Several misconceptions recur when these literatures are collapsed into a single label. One is that coherence is inherently scalar and global. The random-field work shows that coherence is a function over spatial frequency; the Matérn analysis further shows that smoothness and range parameters can govern low- versus high-frequency dependence in different ways (Kleiber, 2015). A second misconception is that stronger smoothing always yields better coherence estimates. Both the periodogram-based random-field pipeline and the InSAR workflows describe an explicit bias–variance trade-off: too little smoothing leaves estimates unstable, while too much hides structure (Kleiber, 2015, Mukherjee et al., 2020). A third is that coherent rasters are automatically physically interpretable. The THz and automotive examples make clear that phase drift, feedback, timing offsets, geometry errors, and phase wrapping directly affect interpretation [(Ravaro et al., 2013); (Tagliaferri et al., 2023)]. A fourth is that computational coherence can be assumed rather than engineered. The light-field and ray-space systems succeed precisely because coherence is recovered through sorting, clustering, and remapping after naïve raster layouts or secondary-ray generation would otherwise destroy it (Reis et al., 2023, Sim et al., 6 May 2026).
The limitations are correspondingly domain-specific. Stationarity is required for the formal definition of coherence in random fields. InSAR classification methods inherit bias from label generation and can oversmooth narrow coherent structures if MRF regularization is too strong.
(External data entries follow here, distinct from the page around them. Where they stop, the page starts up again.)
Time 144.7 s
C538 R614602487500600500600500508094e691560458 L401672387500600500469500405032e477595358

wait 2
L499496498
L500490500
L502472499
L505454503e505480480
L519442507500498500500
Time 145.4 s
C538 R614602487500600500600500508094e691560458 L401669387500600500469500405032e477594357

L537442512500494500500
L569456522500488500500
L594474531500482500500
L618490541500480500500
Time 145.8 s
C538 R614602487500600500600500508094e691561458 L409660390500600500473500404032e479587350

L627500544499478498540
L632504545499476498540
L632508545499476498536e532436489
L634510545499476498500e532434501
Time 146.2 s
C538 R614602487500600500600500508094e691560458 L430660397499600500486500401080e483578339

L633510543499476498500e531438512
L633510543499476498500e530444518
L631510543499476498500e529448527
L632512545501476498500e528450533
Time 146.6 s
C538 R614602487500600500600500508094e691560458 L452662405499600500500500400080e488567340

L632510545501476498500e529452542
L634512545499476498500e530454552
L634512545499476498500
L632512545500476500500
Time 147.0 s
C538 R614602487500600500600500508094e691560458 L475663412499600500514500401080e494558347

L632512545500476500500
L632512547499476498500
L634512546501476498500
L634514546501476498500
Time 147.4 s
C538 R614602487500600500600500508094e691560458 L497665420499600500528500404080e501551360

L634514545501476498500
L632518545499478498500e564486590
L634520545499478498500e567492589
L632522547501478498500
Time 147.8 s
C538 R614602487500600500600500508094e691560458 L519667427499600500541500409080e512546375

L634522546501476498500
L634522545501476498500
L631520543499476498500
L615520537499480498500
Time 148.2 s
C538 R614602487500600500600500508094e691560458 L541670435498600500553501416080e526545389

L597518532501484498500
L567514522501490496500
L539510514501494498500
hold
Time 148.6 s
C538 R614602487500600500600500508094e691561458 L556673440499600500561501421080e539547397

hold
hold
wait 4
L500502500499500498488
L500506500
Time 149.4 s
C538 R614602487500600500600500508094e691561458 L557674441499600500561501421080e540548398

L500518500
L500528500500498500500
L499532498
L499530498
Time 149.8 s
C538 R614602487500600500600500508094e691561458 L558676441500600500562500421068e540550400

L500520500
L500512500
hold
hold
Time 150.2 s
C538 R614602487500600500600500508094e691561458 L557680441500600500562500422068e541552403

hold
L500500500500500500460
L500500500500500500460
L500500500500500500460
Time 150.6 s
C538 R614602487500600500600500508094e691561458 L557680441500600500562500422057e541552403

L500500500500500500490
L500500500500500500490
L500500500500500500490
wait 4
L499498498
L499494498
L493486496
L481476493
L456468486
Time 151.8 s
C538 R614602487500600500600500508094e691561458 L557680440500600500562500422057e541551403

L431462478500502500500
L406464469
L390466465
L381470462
Detected-image coherence regression degrades under strong domain shift, difficult terrain, or when precise phase information is required. THz raster imaging remains sensitive to optical feedback and mechanical drift. Cooperative radar imaging requires sub-wavelength-equivalent calibration accuracy and nontrivial communication of geometry and timing metadata. Light-field CoherentRaster assumes small enough view clusters that covariance, depth, and SH color vary smoothly within a cluster; larger baselines or stronger view dependence can introduce artifacts.
What emerges from the collected literature is not a single canonical algorithm but a reproducible design pattern. CoherentRaster systems compute directly on the representation where coherence is most useful—frequency grids, interferometric pixels, backprojected spatial rasters, sorted ray bundles, or viewpoint-indexed subpixels—and then organize estimation or rendering so that the coherence structure remains explicit rather than being averaged away.